In another move to cement California’s status as a “sanctuary state,” Governor Jerry Brown signed a bill on Thursday that will help to prevent Immigration and Custom Enforcement agents from nabbing people directly from courthouses.
The new law will bar judges and attorneys from disclosing the immigration status of alleged crime victims and witnesses in open court unless the information is ruled relevant to the case. Attorneys and prosecutors around the country have reported that teams of ICE agents—sometimes uniformed, often not—station themselves in courthouses, waiting to arrest immigrants who are in the country illegally.
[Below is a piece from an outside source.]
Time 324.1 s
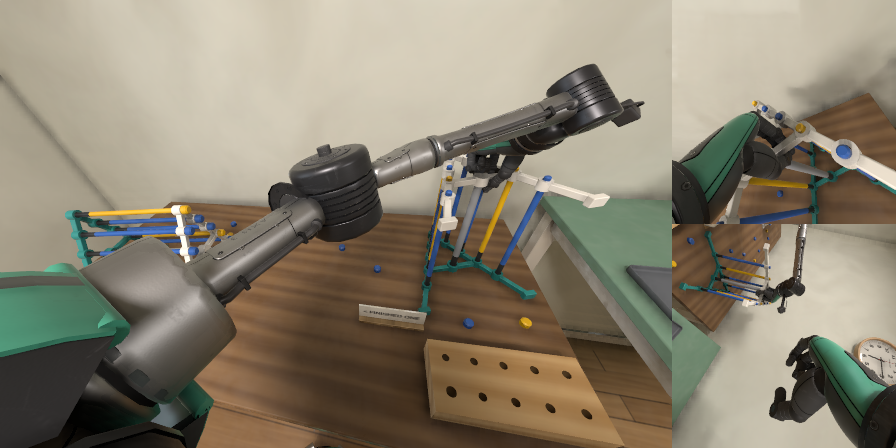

State Senator Scott Wiener (D-San Francisco) first introduced the bill after California’s chief justice expressed concerns: “[E]nforcement policies that include stalking courthouses and arresting undocumented immigrants, the vast majority of whom pose no risk to public safety, are neither safe nor fair,” Tani Cantil-Sakauye wrote in a letter to Attorney General Jeff Sessions and Security Secretary John F. Kelly. “They not only compromise our core value of fairness but they undermine the judiciary’s ability to provide equal access to justice.”
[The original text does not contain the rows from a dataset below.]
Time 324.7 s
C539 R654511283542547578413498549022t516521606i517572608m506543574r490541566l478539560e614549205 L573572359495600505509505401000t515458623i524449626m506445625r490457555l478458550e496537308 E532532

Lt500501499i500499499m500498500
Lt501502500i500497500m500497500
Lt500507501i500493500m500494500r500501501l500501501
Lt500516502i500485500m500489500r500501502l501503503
Before the State Senate’s bipartisan 32–7 vote, Wiener said that the measure would allow immigrants to testify in court “without fear that their immigration status will be used on the stand to harass them and really to dissuade immigrants from even coming to court to testify.”
ICE’s action in courthouses is due, in part, to its inability to detain suspects in local jails and law enforcement agencies that refuse to comply with ICE detainer requests.
ICE has arrested undocumented immigrants with criminal records from courthouses, and the agency sees this as a victory. However, ICE presence in courthouses also prevents some crime victims from testifying in court for fear of deportation.
Irvin Gonzalez Torres, for example, was arrested by ICE after testifying against her husband in a domestic abuse case in El Paso, Texas. In the weeks that followed, several other women revoked their requests for restraining orders. Two of them specifically cited Torres’ arrest, according to Lucila Flores Camarena, an El Paso assistant county attorney.
“It’s a really horrific position to find yourself in,” Flores Camarena told the Los Angeles Times last March. “I can’t feel safe in seeking help from the justice system because I have this very real threat that I might be deported.”
The new law will make situations of that nature much less likely in California.